8:56, 4Q: Under the rim with Enes Kanter, he goes up for a putback and gets hit from behind, landing awkwardly on his back.

6:31, 4Q: Ojeleye backpedals into the paint as Antetokounmpo cuts left, and the defender goes down before contact. At which point Antetokounmpo trips over the prone Celtic.

1:19, 4Q: Marcus Smart isn’t set and gets called for a blocking foul, going down from the contact. Antetokounmpo inadvertently steps on Smart’s hip and falls too.

In all that down-on-the-court time, the moment that rankled the Bucks most was the fake charge drawn by Ojeleye.

“I’ve been watching a lot of clips and I’ve seen a lot of plays where guys try to take a charge but they fall down before [contact],” Antetkounmpo said. “That’s really dangerous because I could sprain my ankle. Especially when I’m about to spin, they can trip me. That’s what happened. I tried to spin and he was on the floor, and I tripped. But you can’t control what you can’t control. You’ve got to live with it.”

Budenholzer was more protective of his guy. “I think it’s a huge concern,” the coach said. “If and when players are falling before contact, there’s speed and knees and legs that are basically putting Giannis in a dangerous place. I think it’s a tough game to call. Giannis is always in attack mode. But if there’s no contact and guys are falling and/or underneath him, that’s dangerous.”

If and when players are falling before contact, there’s speed and knees and legs that are basically putting Giannis in a dangerous place

Coach Mike Budenholzer

Lopez said that falling down is a refuge of, if not scoundrels, at least the over-matched. “Some guys tend to guard Giannis, they just fall down. That’s like their only option defensively,” he said. “It puts him in a dangerous position the way he’s going. … If it’s not called the right way, you can injure someone.”

What can Antetokounmpo do to keep himself upright more often? He could play less aggressively. He could limit his attack inside, where the worst tangles and tumbles occur. He also could make opponents pay more directly by making more than 61 percent of his free throws. He missed 10 of 20 against Boston, a rate that will incentivize opponents to send him to the line by any means necessary.

Each time he goes down, there’s a change he might stay there. Which produces a corresponding chance that an East rival might leapfrog the Bucks in their Finals aspirations. Why wouldn’t Boston be eager to use physical defenders such as Smart, Ojeleye, Wannemaker and Kanter on him, playing aggressively right back at Antetokounmpo?

Asked about possible ill intent, Lopez said: “I don’t think it’s really come up. That can be some teams’ option. I think we’ve run into a lot of teams with good guys where it hasn’t been completely obvious, but guys are, you can see, definitely more physical with him.

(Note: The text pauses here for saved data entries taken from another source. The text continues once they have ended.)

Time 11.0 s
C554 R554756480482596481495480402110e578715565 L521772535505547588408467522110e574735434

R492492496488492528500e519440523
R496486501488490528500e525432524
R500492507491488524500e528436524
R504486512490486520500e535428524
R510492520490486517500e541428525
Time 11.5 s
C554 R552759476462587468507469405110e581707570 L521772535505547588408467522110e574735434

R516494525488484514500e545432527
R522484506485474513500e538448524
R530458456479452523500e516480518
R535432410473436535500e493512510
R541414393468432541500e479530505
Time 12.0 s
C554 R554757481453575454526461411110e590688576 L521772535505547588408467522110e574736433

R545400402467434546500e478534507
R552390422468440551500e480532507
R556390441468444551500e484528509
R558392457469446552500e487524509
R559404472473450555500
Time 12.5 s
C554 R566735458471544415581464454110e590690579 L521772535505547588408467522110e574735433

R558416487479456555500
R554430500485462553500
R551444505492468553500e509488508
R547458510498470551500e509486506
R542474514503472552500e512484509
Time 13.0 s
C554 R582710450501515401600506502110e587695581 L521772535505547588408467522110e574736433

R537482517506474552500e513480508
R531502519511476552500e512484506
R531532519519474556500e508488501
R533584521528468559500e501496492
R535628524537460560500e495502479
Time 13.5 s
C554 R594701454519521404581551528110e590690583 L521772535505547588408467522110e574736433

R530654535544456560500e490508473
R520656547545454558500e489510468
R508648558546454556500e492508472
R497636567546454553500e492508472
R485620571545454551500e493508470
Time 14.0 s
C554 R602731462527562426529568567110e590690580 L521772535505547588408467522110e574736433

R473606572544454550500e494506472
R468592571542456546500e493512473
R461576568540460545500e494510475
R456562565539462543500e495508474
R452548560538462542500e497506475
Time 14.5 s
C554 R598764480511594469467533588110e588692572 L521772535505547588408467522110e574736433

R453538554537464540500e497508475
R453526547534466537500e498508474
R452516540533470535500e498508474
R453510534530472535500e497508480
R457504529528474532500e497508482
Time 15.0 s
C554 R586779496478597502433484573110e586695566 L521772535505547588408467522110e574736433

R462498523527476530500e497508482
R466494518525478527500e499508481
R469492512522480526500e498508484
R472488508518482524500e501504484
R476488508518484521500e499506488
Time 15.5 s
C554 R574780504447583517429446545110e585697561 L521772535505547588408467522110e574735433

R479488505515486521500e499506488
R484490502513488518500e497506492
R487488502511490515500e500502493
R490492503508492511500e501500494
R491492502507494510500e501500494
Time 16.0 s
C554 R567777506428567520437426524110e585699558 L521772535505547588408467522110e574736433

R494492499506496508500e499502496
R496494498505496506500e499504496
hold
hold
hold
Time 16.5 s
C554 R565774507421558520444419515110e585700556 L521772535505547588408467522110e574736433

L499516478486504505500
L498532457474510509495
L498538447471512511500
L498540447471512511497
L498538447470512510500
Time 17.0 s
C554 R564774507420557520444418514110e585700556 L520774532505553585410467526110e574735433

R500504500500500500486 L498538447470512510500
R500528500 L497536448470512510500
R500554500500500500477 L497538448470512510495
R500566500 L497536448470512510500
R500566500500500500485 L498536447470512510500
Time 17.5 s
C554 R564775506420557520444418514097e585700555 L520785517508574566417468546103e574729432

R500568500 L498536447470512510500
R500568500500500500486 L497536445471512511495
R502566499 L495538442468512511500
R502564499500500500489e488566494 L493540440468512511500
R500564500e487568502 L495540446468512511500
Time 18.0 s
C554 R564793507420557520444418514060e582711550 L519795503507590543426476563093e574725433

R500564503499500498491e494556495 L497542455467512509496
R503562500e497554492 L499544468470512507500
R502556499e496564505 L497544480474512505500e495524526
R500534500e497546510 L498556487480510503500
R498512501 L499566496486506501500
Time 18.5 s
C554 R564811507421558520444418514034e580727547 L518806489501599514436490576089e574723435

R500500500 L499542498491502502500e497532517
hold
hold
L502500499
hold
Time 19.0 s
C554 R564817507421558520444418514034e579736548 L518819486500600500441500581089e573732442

“Some of the contact he has to fight through just to get through a cross-screen to a post-up would be an automatic call for some guys. For him, it’s different. I know Giannis isn’t ‘other people,’ but you’re taken aback for a second.”

Antetokounmpo all but shrugged.

“I cannot be thinking that, about plays if I’m going to get hurt,” he said. “I think I’m really good at avoiding situations where you can get hurt and avoiding guys on the floor. It’s amazing, if somebody is taking a charge, you’ve got to step in the right place or you might sprain your ankle. Hopefully [you don’t] step and hurt your knee or something.”

“I just try to be aggressive and be in the moment and my instincts take over.’

Who knows? In the end, if the Bucks play into June, they might credit the camaraderie and bonding that developed from all those times George Hill, Wesley Matthews, Donte DiVincenzo, Pat Connaughton and the rest stuck out their hands and helped their leader up off the floor.

As long as they don’t have to use a spatula one of these nights.